Target discovered for the treatment of pancreatic cancer

A team at the Institute of Biochemistry at Kiel University has found a way to inhibit the function of the tumor-causing protein MYC. This can be used to develop new drugs.

MYC genes and the resulting proteins are the key drivers of many types of cancer. "It really is one of the most important, if not the most important oncogene in humans," said Professor Elmar Wolf, Director of the Institute of Biochemistry of the Faculty of Medicine at Kiel University (CAU).

This is why researchers across the globe are looking for possible ways to switch off this cancer gene in order to develop new approaches to cancer treatments. However, no inhibitor has yet reached clinical application.

As it is difficult to target MYC directly, Wolf's working group is pursuing an indirect approach via the necessary binding partners. This is because the cancer-promoting function of MYC is conveyed through binding to other proteins. Wolf and his team have identified one of these essential binding partners in cell culture and animal models for pancreatic cancer.

The work, which was published in the journal Gut, demonstrates that only very few MYC binding partners are important for the progression of pancreatic cancer. One of these is the protein RUVBL1.

"The absence of this protein restricted the tumor growth of pancreatic cancer cells the most compared to the other binding partners investigated," explained first author Markus Vogt, a doctoral candidate in Wolf's working group. Switching off RUVBL1 led to a significant reduction in the size of the tumors in the pancreas and to the migration of immune cells into the tumor.

The oncogene MYC requires the protein RUVBL1 for its cancer-promoting function

This discovery was preceded by extensive work. Firstly, mass spectrometry was used to determine which proteins bind to MYC. The result was 90 proteins.

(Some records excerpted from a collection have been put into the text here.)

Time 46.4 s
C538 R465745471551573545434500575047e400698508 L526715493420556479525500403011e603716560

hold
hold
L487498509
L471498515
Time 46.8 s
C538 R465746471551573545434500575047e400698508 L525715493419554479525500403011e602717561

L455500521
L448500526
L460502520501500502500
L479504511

Each of these 90 binding partners was then investigated to determine which one is important for tumor growth. To this end, the researchers constructed systems in which one of these proteins was genetically switched off.

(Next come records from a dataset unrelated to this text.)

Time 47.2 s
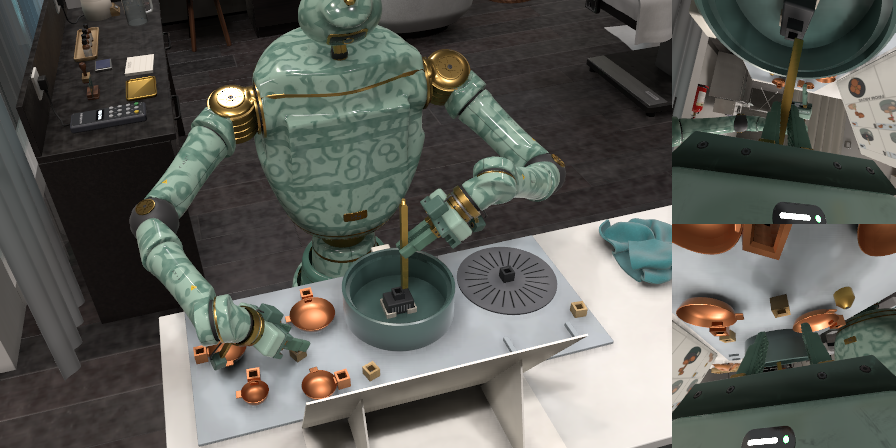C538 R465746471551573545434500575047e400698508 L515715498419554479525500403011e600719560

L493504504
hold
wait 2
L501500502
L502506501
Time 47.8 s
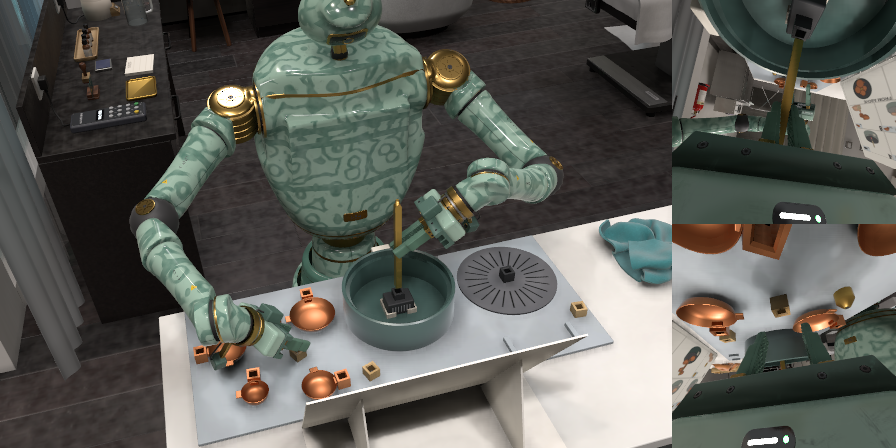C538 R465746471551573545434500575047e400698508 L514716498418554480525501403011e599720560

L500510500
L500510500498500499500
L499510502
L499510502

This screen was carried out both in cultured cancer cells and in the animal model for pancreatic cancer (PDAC). The study in the animal model was decisive.

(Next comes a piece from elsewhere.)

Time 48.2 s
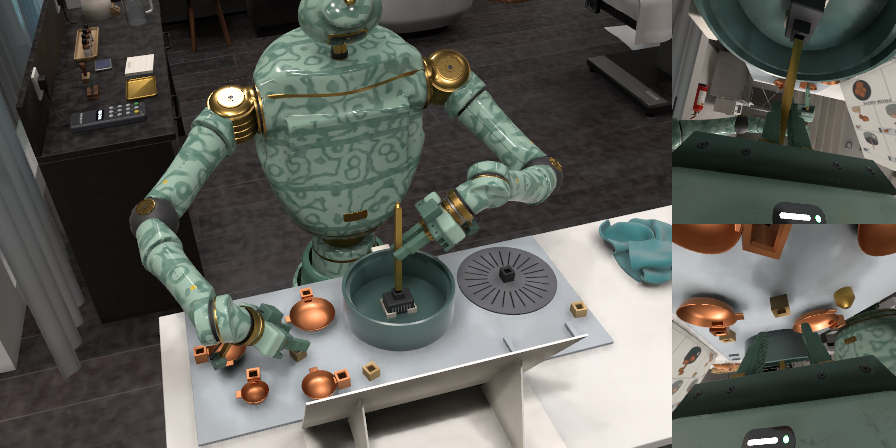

"This is because many MYC binding partners proved important to cultured PDAC cells, but not in vivo," Vogt stressed. The best hit was the protein RUVBL1, said Vogt. This was then analyzed more closely in cell culture.

Subsequently, animal models were used to test whether switching off RUVBL1 actually slows tumor growth or whether existing tumors even regressed.

"We mainly used genetic methods to prevent the production of this protein. And that had a therapeutic effect. The tumors regressed and the immune system was activated," explained Wolf.

He suspects that the effectiveness is based on the fact that immune cells migrate into the tumor. Pancreatic tumors in mice, as in humans, contain only a few immune cells and are therefore considered immunologically "cold."

Accordingly, most patients with pancreatic cancer do not benefit from immunotherapies. Wolf said, "We suspect that drugs that target the MYC-RUVBL1 axis could make pancreatic tumors susceptible to immunotherapy."

Switching off RUBVL1 causes tumor to shrink

Data from human tumors confirm the importance of the protein in pancreatic cancer. According to this data, RUVBL1 protein levels are increased in tumors compared to normal, healthy tissue. And it follows the expression level of MYC.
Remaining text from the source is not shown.